En sus inicios, en la obra de Roser Bru se daban los hilos, las líneas que unían, las líneas de conjunción o de disyunción que creaban relaciones entre las imágenes, que sugerían lecturas, que conectaban. Bru, amante empedernida de la vida y del arte, ha querido siempre establecer puentes, unir, mezclar por encima de todo. Y beber en sus fuentes: el románico catalán; la frontalidad de las figuras de América; los sumerios y los egipcios, los retratos del Egipto faraónico y de la Roma imperial; de Giotto, Piero della Francesca, Masaccio, Botticelli y Uccello; de Van Gogh, Cézanne, Matisse, Rousseau, Morandi, Picasso, Bacon, Brancusi, Giacometti, Tàpies; de Velázquez y Goya,…Y también su inspiración en relación con escritores a los que ha pintado, dibujado o grabado: Kafka, César Vallejo, García Lorca, Miguel Hernández, Gabriela Mistral, Rimbaud, Virginia Woolf, y siempre, siempre, Pablo Neruda. Y siempre, siempre, como ella misma escribe: “tierras entreveradas. Estar doblemente arcada, hecha de dos culturas, mi figuración es persistente; hay enseñanzas de muchos, expresionismo, materia, abstracción y voces conceptuales que se van filtrando. Diría que mi trabajo, libremente figurativo, pertenece a una obra de autor”. Una obra de autor que puede admirarse en el MoMA y el MET de Nueva York, en el Museo de Brroklyn, en el Museo de Arte Contemporáneo de Santiago, en el Museo Nacional de Bellas Artes de Chile, en el Museo de la Solidaridad Salvador Allende, en el Staatliche Museum de Berlín,…

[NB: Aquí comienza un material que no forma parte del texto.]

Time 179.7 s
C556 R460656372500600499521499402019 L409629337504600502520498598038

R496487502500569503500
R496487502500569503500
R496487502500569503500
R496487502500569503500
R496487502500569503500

Y siempre, siempre, su condición de mujer. Es ella misma quien escribe, en “El Transcurso del Tiempo” (en “Espejos que dejan ver”. Mujeres en las artes visuales latinoamericanas, editado en 2002 por Isis Internacional): “Desde los años puedo mirar –a veces de reojo- la extensión de mi trabajo. Hay temas que no cesan; uno es el cuerpo de la mujer. La modificación en ella, ‘la mujer que aguanta’, como cariátide, entre el suelo y el límite. Es lo que la ‘mujer-pueblo’ hace en Chile: aguantar la vida, criar hijos, trabajar, y todavía acoge al hombre que transita…Trabajo con la sandía como cuerpo herido, cuerpo femenino de modificaciones: círculo, triángulo calado con un cuchillo. Dolor y vida. Antigua fertilidad del triángulo, siempre señalando a la mujer”.
Gracias Roser Bru por tanto y tan bueno, por tu obra, por tu amor por las tierras entreveradas, por tu trabajo incansable de cada día, por tu condición de ‘mujer-pueblo’, por tu lucha por la vida y la libertad, por hacernos evidente el dolor, por tu dignidad, por tu ejemplo.